I've been running qwen3-5-9b-q4-k-m and qwen3-6-27b-q6-k simultaneously on an Intel Arc Pro B70 with a lot of success.

https://github.com/cptskippy/battlemage-llm-gateway

Opencode has been a huge productivity accelerator. I have two Hermes agents that I'm training to support my workflow with pretty good success. One is a personal assistant who manages my backlog and keeps me on task, follows up with me on items, and will put together research briefs. The other I use a general purpose coder and research and it's about 50:50 with the tasks I've given it. In fairness though, the task it failed at left me scratching my head to figure out as well.

Interesting setup, thx for sharing.

How many tokens/sec do you get with 27b? Are you using MTP?

Does Intel make decent GPUs now? I must be out of the loop...

They released a few good value GPUs for LLM inference about a year ago: more memory than AMD and NVIDIA consumer GPUs, not too expensive, but also not great tokens/watt.

I am not sure whether you can find those in stock anywhere.

I'm using an Intel Arc Pro B70 which has 32 GB of VRAM. It's estimated to get ~35-45 t/s at $21-27 $/t/s. An RTX 5090 is ~61 t/s at ~$33 $/t/s.

So in terms of raw power Nvidia is effortlessly still king, but in price-to-capacity Intel is best in class.

Intel's Battlemage GPUs also natively support SR-IOV and GPU partitioning which allows you to isolate workloads. This is useful in homelab environments if you have workloads that benefit from GPU acceleration. I was able to split the B70 into 4 virtual GPUs and hand them out to Frigate NVR, Plex, and other workloads.

What's the value running the smaller model too? Why not just the big model for everything? I note both are dense, as well.

Tokens per second. The difference between 8B and something like 16B is not as big as you might think in practical usage and 8B is a lot faster and interactive than 16B but there are certain things where it is useful to farm it out to the large model.

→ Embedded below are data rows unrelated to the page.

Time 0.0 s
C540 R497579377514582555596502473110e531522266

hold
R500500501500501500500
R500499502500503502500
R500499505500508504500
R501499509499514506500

Agree. For local coding help, latency often matters more than raw benchmark quality. A slightly weaker model that answers immediately changes how often you reach for it.

Exactly this.

Creating conversation titles and parsing HTML/JSON don't benefit from 27B models.

The B70 can run both models comfortably side-by-side so it makes better use of time and resources.